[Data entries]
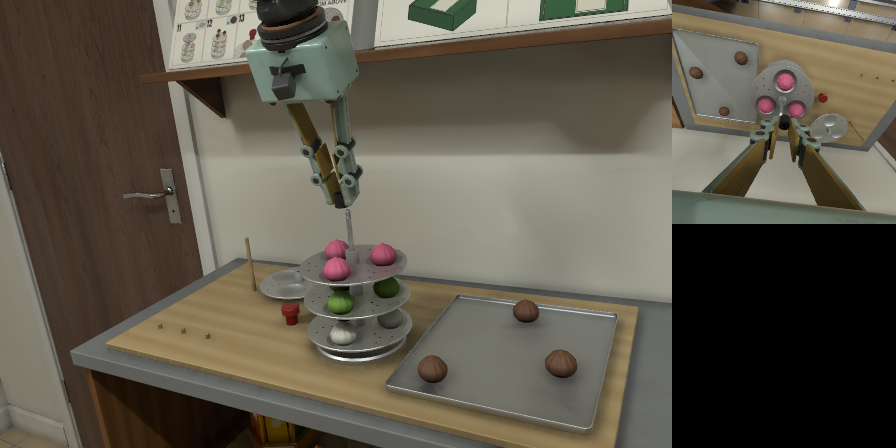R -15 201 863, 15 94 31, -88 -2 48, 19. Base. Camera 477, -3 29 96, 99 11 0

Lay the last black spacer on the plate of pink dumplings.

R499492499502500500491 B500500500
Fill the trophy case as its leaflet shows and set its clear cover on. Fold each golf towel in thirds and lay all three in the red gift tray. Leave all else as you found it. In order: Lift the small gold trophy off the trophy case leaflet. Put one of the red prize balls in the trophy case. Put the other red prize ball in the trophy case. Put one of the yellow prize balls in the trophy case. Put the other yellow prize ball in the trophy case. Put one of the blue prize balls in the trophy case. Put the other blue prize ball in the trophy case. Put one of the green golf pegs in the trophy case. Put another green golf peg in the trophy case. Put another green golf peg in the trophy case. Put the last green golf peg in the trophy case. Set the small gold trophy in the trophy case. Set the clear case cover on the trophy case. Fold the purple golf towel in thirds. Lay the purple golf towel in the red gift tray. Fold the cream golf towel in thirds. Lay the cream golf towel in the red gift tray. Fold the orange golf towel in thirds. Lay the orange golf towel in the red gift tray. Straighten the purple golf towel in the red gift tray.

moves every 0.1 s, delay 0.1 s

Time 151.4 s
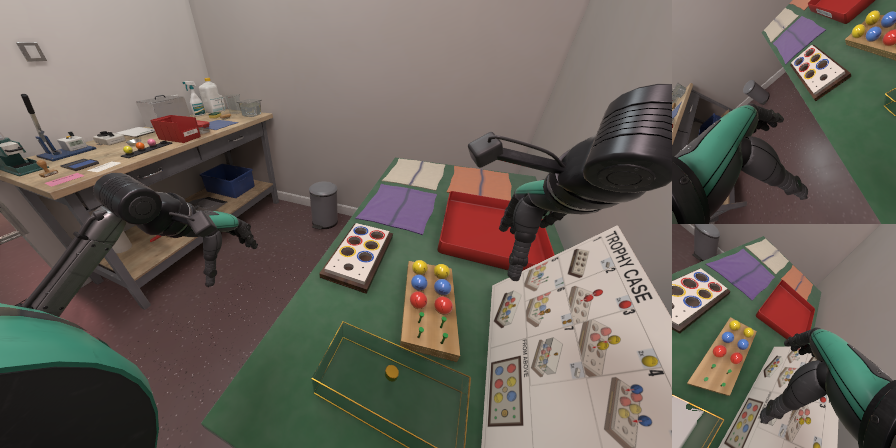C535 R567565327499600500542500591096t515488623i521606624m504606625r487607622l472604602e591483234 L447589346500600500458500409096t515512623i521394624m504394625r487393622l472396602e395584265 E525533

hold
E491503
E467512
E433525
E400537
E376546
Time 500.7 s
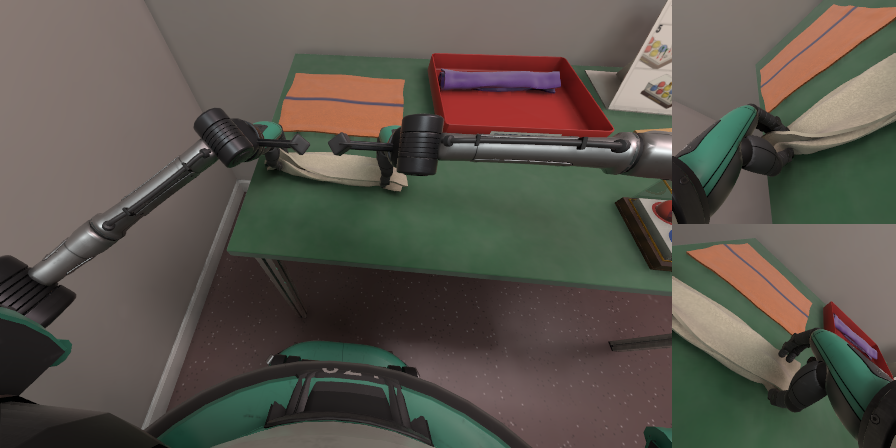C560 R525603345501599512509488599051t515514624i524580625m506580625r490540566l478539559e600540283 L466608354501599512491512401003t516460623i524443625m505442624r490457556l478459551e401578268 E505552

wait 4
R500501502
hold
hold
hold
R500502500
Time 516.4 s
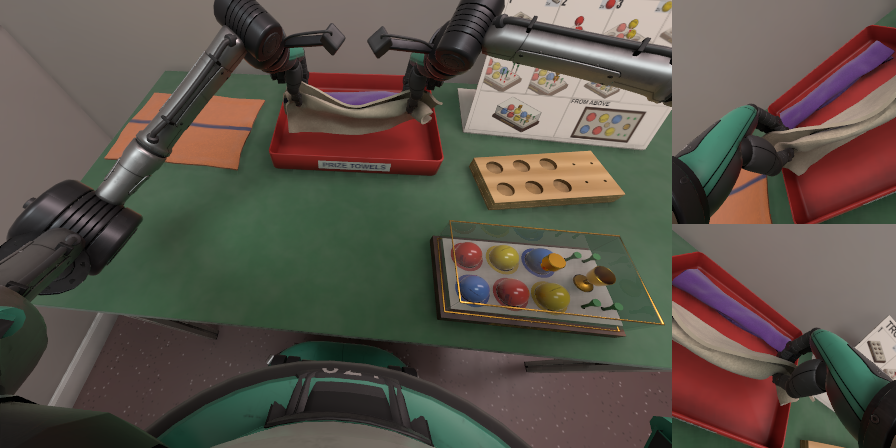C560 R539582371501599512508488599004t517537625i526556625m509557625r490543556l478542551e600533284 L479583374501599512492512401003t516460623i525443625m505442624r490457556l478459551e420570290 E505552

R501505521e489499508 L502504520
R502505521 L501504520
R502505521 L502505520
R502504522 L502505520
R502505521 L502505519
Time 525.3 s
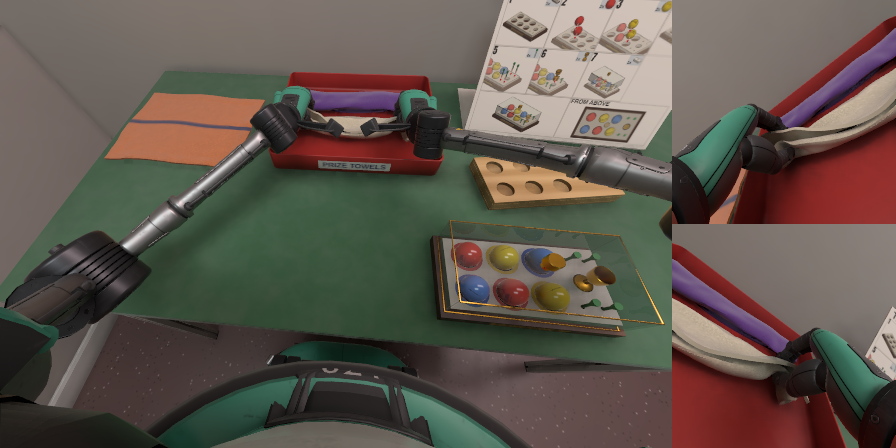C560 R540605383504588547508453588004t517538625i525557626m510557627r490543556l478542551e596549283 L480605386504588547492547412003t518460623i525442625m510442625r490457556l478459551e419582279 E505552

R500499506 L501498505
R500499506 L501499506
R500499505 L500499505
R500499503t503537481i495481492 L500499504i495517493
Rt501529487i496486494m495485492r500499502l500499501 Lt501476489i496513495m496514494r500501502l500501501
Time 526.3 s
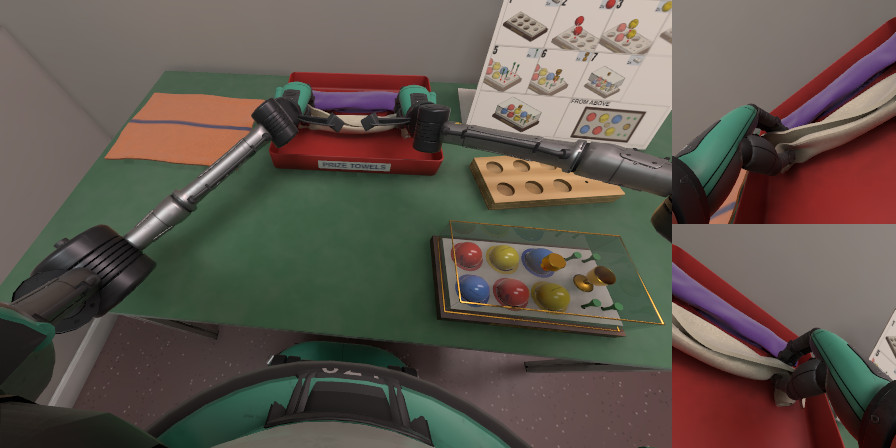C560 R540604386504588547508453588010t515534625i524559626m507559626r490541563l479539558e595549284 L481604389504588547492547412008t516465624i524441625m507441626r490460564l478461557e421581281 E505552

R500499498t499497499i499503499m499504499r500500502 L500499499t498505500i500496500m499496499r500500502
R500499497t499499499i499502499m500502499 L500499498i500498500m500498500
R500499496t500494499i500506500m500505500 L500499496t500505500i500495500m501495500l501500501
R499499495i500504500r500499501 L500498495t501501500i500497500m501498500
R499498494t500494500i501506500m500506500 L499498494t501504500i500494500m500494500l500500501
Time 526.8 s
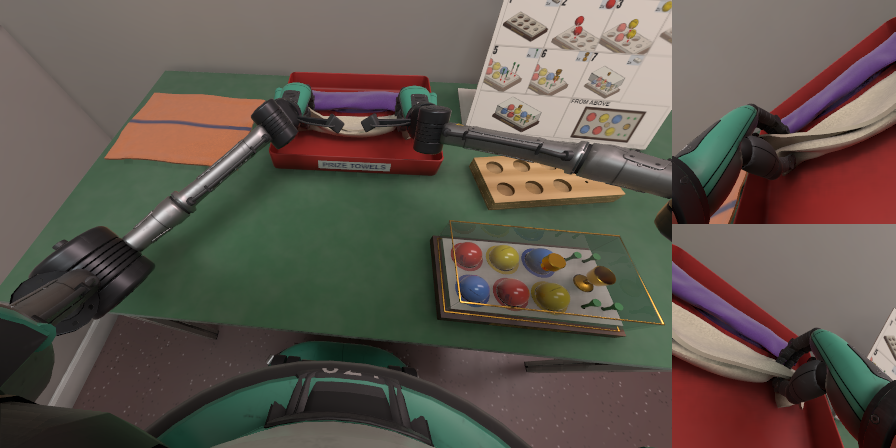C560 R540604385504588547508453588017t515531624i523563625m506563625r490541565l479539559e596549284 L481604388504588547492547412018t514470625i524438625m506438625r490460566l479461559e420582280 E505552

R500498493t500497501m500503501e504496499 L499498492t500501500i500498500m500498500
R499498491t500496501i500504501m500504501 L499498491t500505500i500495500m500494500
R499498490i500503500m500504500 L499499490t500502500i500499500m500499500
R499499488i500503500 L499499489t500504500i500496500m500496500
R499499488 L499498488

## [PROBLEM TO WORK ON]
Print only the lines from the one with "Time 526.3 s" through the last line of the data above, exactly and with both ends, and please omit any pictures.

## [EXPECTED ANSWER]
Time 526.3 s
C560 R540604386504588547508453588010t515534625i524559626m507559626r490541563l479539558e595549284 L481604389504588547492547412008t516465624i524441625m507441626r490460564l478461557e421581281 E505552

R500499498t499497499i499503499m499504499r500500502 L500499499t498505500i500496500m499496499r500500502
R500499497t499499499i499502499m500502499 L500499498i500498500m500498500
R500499496t500494499i500506500m500505500 L500499496t500505500i500495500m501495500l501500501
R499499495i500504500r500499501 L500498495t501501500i500497500m501498500
R499498494t500494500i501506500m500506500 L499498494t501504500i500494500m500494500l500500501
Time 526.8 s
C560 R540604385504588547508453588017t515531624i523563625m506563625r490541565l479539559e596549284 L481604388504588547492547412018t514470625i524438625m506438625r490460566l479461559e420582280 E505552

R500498493t500497501m500503501e504496499 L499498492t500501500i500498500m500498500
R499498491t500496501i500504501m500504501 L499498491t500505500i500495500m500494500
R499498490i500503500m500504500 L499499490t500502500i500499500m500499500
R499499488i500503500 L499499489t500504500i500496500m500496500
R499499488 L499498488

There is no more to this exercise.